Growing up one of my father’s favorite sayings was “Pain/disappointment/discomfort builds character and/or humility”. A little background. My father grew up in extreme poverty, served, active duty, in the military for 24 years, and has had a series of health issue resulting from his service in the military, so the man knows a thing or two about discomfort. Uncomfortable situations, failure, and disappointment are all facts of life we will experience. However, what separates the men from the boys and the women from the girls is how we deal and adjust to things going wrong.

 Some parents often attempt to shield their children from any pain or discomfort. Although attempts to block discomfort are well intended, this behavior does not help children grow into to competent, well-adjusted adults. No adversity is just as harmful as too much adversity. Children who do not learn to deal with and adjust to failure, disappointment, and discomfort often have difficulty with problem solving and lack resiliency. Sadly, children who been blacked from all things uncomfortable, are often under the misguided assumption the universe will bend to their will, but when it doesn’t, they are crushed and unable to remove themselves from the rubble. The following are ways to make sure this does not happen to your kiddo.

1.Encourage your child to complete age appropriate task as early as possible

Encourage you children to take part in the household by completing task that are age appropriate. Ask them to help put away groceries or clear the dinner table when they are young. Children feel confident in their ability to help and successfully complete task. Resist the urge to correct. Instead encourage and praise the behavior.

2.Let your child settle their own disagreements with peers

This one is tough one, but only under extreme circumstance should you step in. Learning to manage conflict and personal relationships early will help your children in their future friendships and relationships.

3.Practice and model positive self-talk

Little ears and eyes are listening and watching everything we do. What they heard and absorb from the adults around them shape their worldview and view of themselves. It is imperative to model positive self-talk, so children mirror this behavior. 

4.Let effort be the star, not results

When a child achieves a goal give feedback that emphasizes the effort not necessarily the result. For example “You worked very hard for you award!” Although, the award is recognized the statement emphasizes the hard work. 

5.Encourage problem solving instead of provide solutions for your child

Allow your child to solve problems when appropriate. This insures that your child will be able to solve more complex life problems in the future.

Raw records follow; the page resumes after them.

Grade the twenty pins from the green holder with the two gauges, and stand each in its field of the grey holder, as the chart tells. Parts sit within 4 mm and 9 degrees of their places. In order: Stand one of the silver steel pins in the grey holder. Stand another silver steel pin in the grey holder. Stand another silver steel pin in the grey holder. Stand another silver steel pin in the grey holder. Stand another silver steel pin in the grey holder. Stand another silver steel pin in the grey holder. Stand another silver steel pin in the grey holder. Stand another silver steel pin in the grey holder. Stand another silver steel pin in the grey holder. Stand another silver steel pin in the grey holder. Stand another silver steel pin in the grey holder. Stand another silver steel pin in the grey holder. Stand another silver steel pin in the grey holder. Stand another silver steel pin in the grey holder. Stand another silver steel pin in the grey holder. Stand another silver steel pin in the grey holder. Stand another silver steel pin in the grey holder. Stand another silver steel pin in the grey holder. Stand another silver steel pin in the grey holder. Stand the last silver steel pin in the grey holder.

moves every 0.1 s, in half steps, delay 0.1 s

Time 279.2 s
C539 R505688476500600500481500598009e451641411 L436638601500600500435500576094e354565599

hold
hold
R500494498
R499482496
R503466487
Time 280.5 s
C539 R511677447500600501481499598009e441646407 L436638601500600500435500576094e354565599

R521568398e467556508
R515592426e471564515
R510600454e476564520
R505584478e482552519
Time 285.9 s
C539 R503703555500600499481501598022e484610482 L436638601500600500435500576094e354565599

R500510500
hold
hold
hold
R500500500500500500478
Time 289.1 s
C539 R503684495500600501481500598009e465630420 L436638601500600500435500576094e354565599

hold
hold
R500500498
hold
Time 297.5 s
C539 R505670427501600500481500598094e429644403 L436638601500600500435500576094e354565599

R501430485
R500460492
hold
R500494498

6.Show empathy for child’s feelings of anger, frustration or sadness

Allow children to express their feelings and show empathy, but avoid trying to fix and change the feeling to a more comfortable one. Children should learn to express and manage their emotions, and that cannot happen if a parent is constantly running interference.

7.Encourage exploration

Create a safe environment where your child can explore. I’m not suggesting you allow your child to ride their bike across town, during rush hour. However, I am suggesting children do not need constant adult hovering.  

8.Support in times of disappointment, but resist the urge to fix

Again disappointments are unavoidable. Parents who safeguard their children from every disappointment are doing them a major disservice. Children are incredibly resilient. That said, if your child receives a bad grade or gets cut from a sports team, show empathy, but DO NOT run interference. Fixing in the moment is temporary. Learning to cope with disappointment is a life skill that is best developed sooner than later.